Today was my birthday! I wrote this in 10 minutes! I apologize, but I did not have time to write more, and my concentration is off. There is brand new angora yarn sitting here, waiting to be petted and admired. And I must do that.
People always want to know what the end is like. That’s the first thing they ask when I come for them. “What does the end look like?”
You would think, having existed for as long as I have (if you can even measure my existence), that I would have grown accustomed to this question.
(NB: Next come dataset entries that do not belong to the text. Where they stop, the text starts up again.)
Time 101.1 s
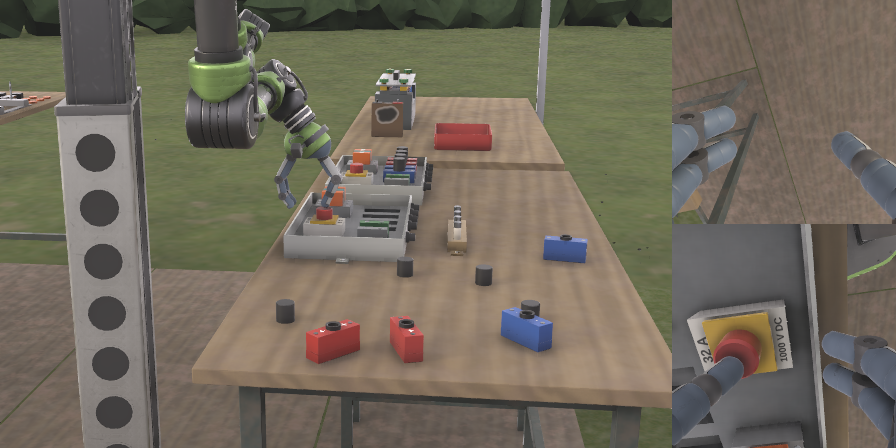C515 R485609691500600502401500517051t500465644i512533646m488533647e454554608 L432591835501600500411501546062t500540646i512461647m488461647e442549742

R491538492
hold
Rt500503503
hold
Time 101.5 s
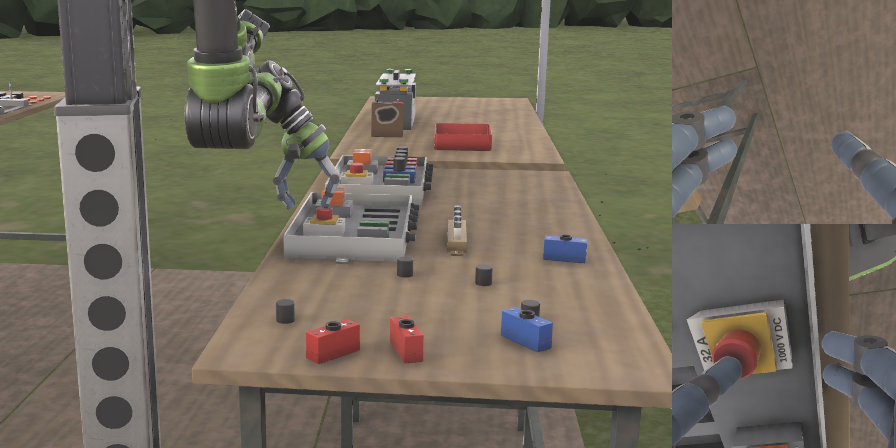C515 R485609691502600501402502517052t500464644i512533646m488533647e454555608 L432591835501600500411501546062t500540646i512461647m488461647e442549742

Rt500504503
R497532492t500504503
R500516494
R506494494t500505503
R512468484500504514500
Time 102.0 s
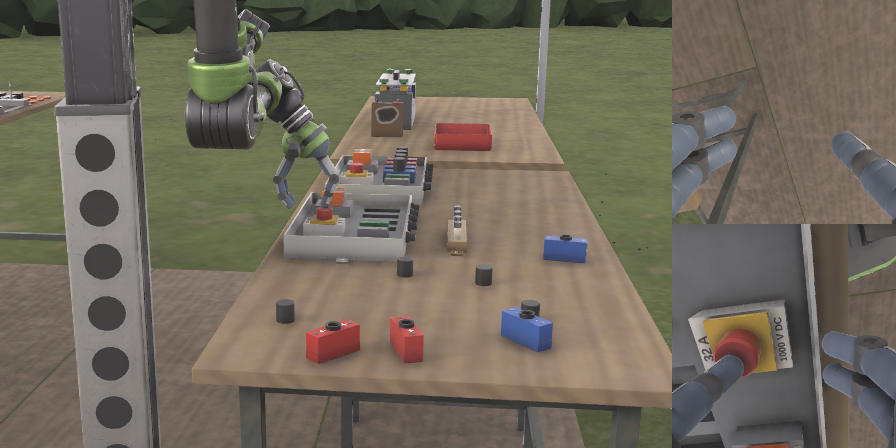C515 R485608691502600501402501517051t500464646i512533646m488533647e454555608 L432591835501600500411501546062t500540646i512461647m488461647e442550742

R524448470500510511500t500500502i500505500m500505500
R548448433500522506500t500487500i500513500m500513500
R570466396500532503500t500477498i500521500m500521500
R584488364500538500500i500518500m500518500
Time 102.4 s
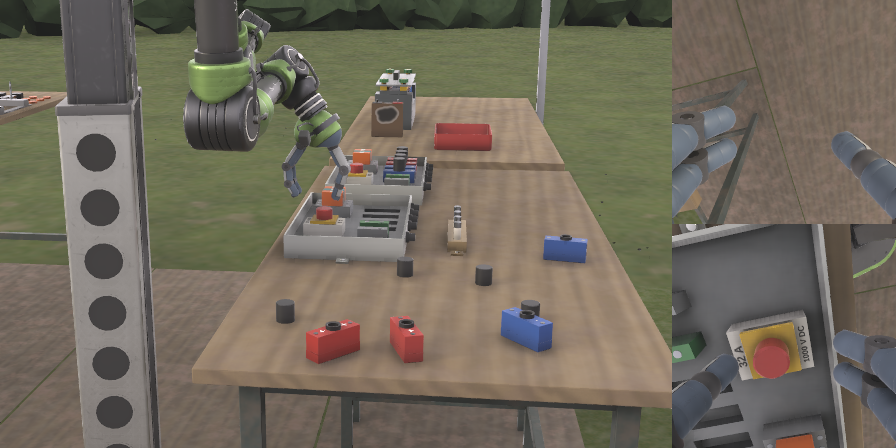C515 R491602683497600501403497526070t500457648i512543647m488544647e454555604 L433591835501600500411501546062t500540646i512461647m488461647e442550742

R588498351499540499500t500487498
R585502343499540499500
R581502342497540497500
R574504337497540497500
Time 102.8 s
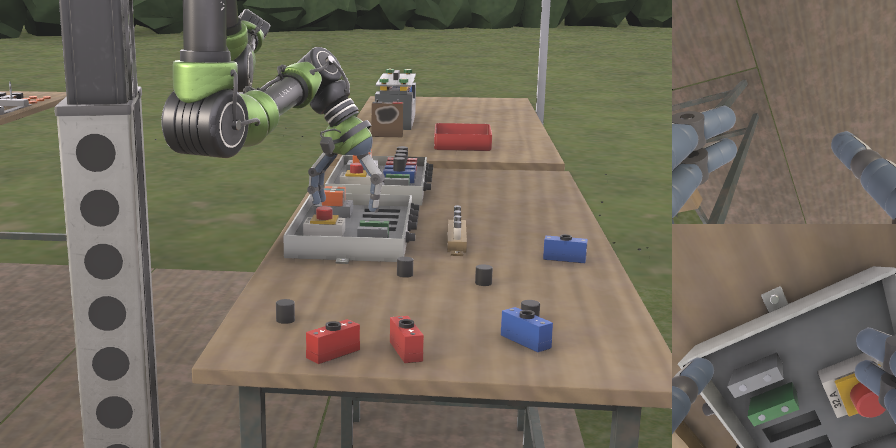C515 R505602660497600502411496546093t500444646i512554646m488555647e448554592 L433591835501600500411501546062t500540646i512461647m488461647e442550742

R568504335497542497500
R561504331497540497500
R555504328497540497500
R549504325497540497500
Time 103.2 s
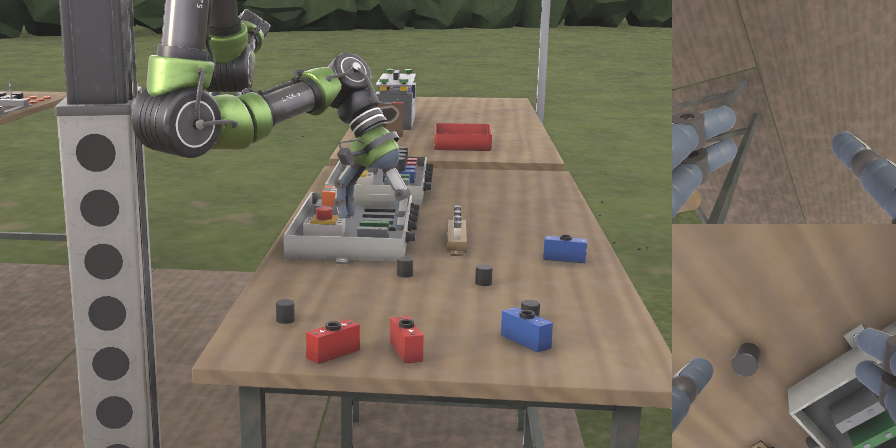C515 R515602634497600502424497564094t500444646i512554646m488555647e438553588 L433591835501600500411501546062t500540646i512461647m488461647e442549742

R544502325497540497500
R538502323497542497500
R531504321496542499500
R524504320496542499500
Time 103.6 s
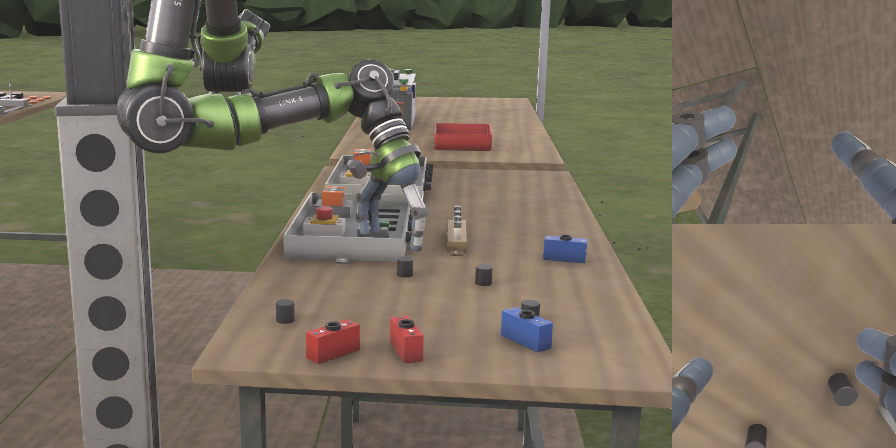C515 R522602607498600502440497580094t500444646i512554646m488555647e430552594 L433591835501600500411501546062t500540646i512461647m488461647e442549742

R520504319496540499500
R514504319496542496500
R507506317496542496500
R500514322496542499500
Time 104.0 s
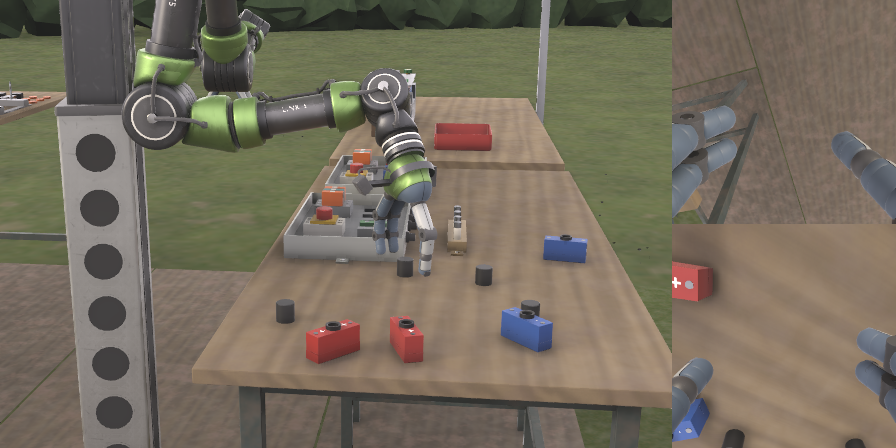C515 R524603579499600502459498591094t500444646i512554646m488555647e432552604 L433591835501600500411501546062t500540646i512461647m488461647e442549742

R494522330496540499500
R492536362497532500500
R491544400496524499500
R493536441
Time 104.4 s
Today I watched a small baby let go of life. He withered and deflated like a balloon leaking air. It was night, and no one was aware he had gone. Losing the little lives are not just hard for the ones left living. The little lives are the most difficult to usher over. They are irrevocably restless. Unclassified, and with no tethers to cut, they are like small fires with nothing to feast on. Blind, pure purpose and intention, without deliverance. It’s very easy to lose them in the effort to carry them over, and I have sadly been responsible for many a wayward, irrational energy left ricocheting around the earth. I am not proud of these oversights.
“What does the end look like?” I can only smile. I do not know. I’ve never been there. I am the passport to a country forbidden for me to visit.
My existence is busyness. I am grateful for that. There is no time to think about what the end looks like. There is no time to wonder, after I’ve led the last of everything to the edge of nothing, whether someone will come to show me the way. Or whether I will even be invited.